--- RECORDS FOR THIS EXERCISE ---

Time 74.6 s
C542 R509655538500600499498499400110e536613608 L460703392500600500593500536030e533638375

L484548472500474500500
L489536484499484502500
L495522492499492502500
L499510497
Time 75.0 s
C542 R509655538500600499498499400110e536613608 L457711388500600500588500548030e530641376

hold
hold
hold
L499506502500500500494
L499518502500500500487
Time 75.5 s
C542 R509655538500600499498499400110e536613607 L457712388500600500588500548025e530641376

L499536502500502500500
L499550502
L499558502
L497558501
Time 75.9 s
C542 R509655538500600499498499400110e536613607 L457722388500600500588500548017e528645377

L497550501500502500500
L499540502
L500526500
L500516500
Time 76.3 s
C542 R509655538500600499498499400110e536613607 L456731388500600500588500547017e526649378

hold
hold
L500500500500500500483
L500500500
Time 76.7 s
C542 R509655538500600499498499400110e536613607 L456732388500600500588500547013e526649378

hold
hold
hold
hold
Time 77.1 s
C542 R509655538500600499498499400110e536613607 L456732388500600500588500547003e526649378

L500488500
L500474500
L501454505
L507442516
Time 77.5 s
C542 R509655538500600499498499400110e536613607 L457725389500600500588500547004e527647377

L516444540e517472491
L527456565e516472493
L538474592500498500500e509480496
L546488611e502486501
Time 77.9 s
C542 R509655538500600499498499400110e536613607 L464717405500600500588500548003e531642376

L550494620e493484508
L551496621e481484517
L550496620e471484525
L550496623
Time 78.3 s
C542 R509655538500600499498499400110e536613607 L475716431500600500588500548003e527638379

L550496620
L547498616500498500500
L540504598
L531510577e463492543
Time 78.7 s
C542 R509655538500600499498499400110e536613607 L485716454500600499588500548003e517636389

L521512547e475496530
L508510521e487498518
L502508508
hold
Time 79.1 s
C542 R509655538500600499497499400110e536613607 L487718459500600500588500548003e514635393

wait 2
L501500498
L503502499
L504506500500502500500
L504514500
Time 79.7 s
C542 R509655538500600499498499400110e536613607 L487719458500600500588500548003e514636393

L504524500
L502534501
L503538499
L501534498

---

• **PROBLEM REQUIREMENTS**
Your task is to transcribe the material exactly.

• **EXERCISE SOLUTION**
Time 74.6 s
C542 R509655538500600499498499400110e536613608 L460703392500600500593500536030e533638375

L484548472500474500500
L489536484499484502500
L495522492499492502500
L499510497
Time 75.0 s
C542 R509655538500600499498499400110e536613608 L457711388500600500588500548030e530641376

hold
hold
hold
L499506502500500500494
L499518502500500500487
Time 75.5 s
C542 R509655538500600499498499400110e536613607 L457712388500600500588500548025e530641376

L499536502500502500500
L499550502
L499558502
L497558501
Time 75.9 s
C542 R509655538500600499498499400110e536613607 L457722388500600500588500548017e528645377

L497550501500502500500
L499540502
L500526500
L500516500
Time 76.3 s
C542 R509655538500600499498499400110e536613607 L456731388500600500588500547017e526649378

hold
hold
L500500500500500500483
L500500500
Time 76.7 s
C542 R509655538500600499498499400110e536613607 L456732388500600500588500547013e526649378

hold
hold
hold
hold
Time 77.1 s
C542 R509655538500600499498499400110e536613607 L456732388500600500588500547003e526649378

L500488500
L500474500
L501454505
L507442516
Time 77.5 s
C542 R509655538500600499498499400110e536613607 L457725389500600500588500547004e527647377

L516444540e517472491
L527456565e516472493
L538474592500498500500e509480496
L546488611e502486501
Time 77.9 s
C542 R509655538500600499498499400110e536613607 L464717405500600500588500548003e531642376

L550494620e493484508
L551496621e481484517
L550496620e471484525
L550496623
Time 78.3 s
C542 R509655538500600499498499400110e536613607 L475716431500600500588500548003e527638379

L550496620
L547498616500498500500
L540504598
L531510577e463492543
Time 78.7 s
C542 R509655538500600499498499400110e536613607 L485716454500600499588500548003e517636389

L521512547e475496530
L508510521e487498518
L502508508
hold
Time 79.1 s
C542 R509655538500600499497499400110e536613607 L487718459500600500588500548003e514635393

wait 2
L501500498
L503502499
L504506500500502500500
L504514500
Time 79.7 s
C542 R509655538500600499498499400110e536613607 L487719458500600500588500548003e514636393

L504524500
L502534501
L503538499
L501534498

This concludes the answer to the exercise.